Je suis à terre. Moi qui fus une cité opulente et audacieuse grâce à mon savoir cosmographique et à mes découvertes maritimes, moi qui fus une véritable tour de Babel où se côtoyaient Portugais, Français, Génois, Allemands et Florentins, je suis à genoux, totalement anéantie par le cataclysme qui me frappe. Les éléments se sont déchaînés les uns après les autres, de façon si brutale qu’ils ne m’ont laissé aucun répit.
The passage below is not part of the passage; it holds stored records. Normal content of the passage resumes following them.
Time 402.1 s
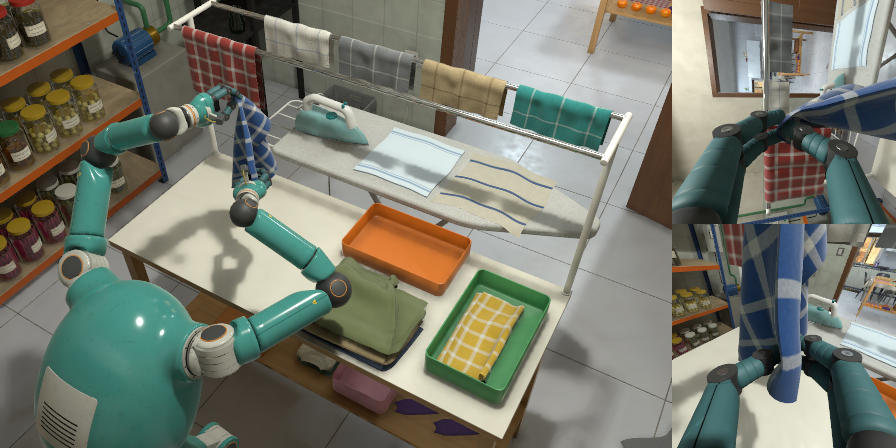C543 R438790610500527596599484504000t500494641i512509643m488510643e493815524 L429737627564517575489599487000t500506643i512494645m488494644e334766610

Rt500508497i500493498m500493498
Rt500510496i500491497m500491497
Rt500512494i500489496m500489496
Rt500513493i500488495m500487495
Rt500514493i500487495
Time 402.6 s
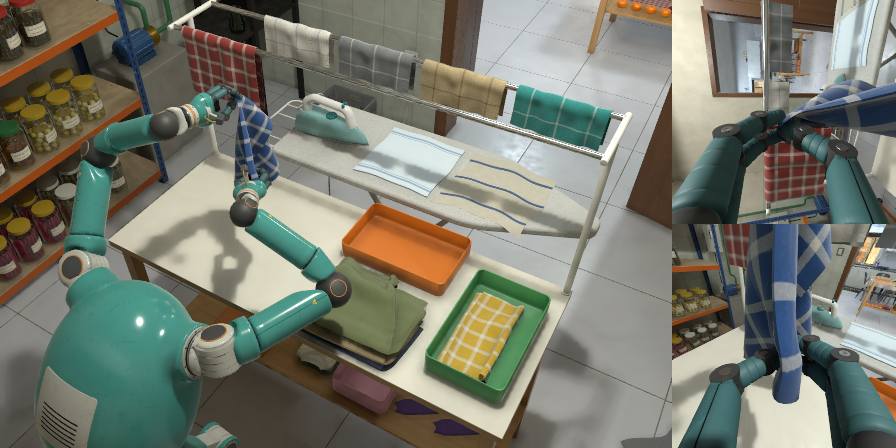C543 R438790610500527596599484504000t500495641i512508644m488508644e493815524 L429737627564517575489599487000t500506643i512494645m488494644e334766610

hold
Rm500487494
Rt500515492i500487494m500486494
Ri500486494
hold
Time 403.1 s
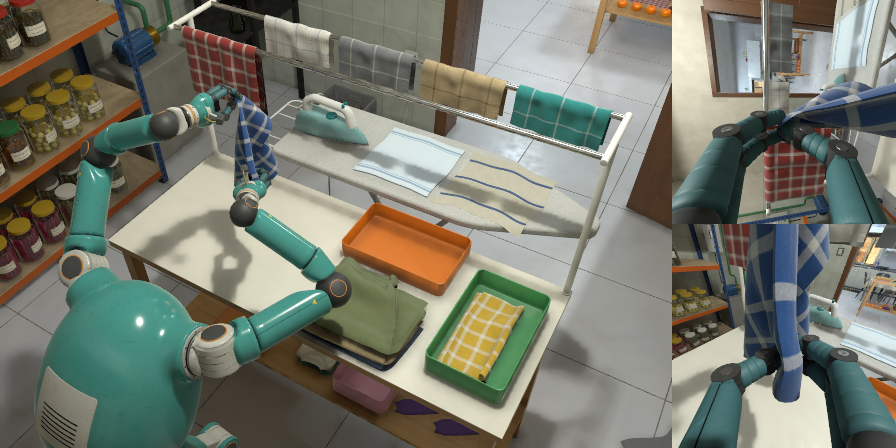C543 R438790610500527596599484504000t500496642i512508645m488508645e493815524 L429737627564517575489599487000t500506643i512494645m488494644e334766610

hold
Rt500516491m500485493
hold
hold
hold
Je ne suis plus que ruines, lambeaux et souffrance.
Les secousses, d’une extrême violence, se sont succédé projetant tout à terre. Les murs se sont fendus, les arbres se sont couchés totalement déracinés et le sol s’est dérobé comme des sables mouvants. J’ai vu mes édifices s’écrouler comme de simples châteaux de cartes, écrasant enfants, vieillards et adultes. Je comptais quarante et une églises, seules six sont encore debout. Je comptais soixante-cinq couvents, seuls onze ont résisté à ce séisme. Mes failles sont béantes. Je ne me reconnais plus. Tout a commencé par un grondement terrifiant à vous glacer le sang, puis un gigantesque nuage de poussière a littéralement obscurcit le soleil. Dans cette atmosphère de fin du monde, j’ai vu l’enfer se propager à travers le feu, à travers les flammes que les cheminées libéraient en s’écroulant. Durant cinq jours, j’ai été ravagée par les incendies que le vent attisait. Cinq jours de douleur et de cris atroces qui s’arriment à vos tripes et vous mettent sens dessus dessous. Mais l’horreur ne s’est pas arrêtée là. La mer qui fit mon âge d’or ne m’a pas épargnée et m’a submergée avec un raz-de-marée dévastateur qui a tout balayé sur son passage. Des vagues de plus de cinq mètres de haut ont fracassé les bateaux chargés de précieuses marchandises provenant de mon vaste empire. L’eau en furie s’est engouffrée dans les habitations noyant leurs occupants ou les rejetant violemment au large. Je ne compte plus mes morts. Si je les ai comptés jusqu’à cinquante mille, puis j’ai abandonné. Frappés d’effroi, comme pétrifiés, les survivants ont pleuré et prié de toutes leurs forces pour mettre fin à ce cauchemar apocalyptique. Seulement prier n’arrête pas le malheur. Ni les pillards, ni les épidémies.
Moi, la très catholique reine du Tage, j’ai connu la gloire et la prospérité avant d’être totalement assujettie au royaume d’Angleterre par la faute d’une monarchie à bout de souffle, incapable de réformer son pays. Mais ce joug et ce déclin sont peu de chose face à un tremblement de terre si puissant qu’il fit osciller les lacs de Suisse et d’Écosse. C’était le 1er novembre 1755, jour de la Toussaint. Les religieux ont invoqué la soumission de la volonté divine et l’omnipotence de Dieu. Á l’aune de ma splendeur passée, j’ai payé le prix le plus cher qu’il m’était donné de payer. Je suis une ville brisée.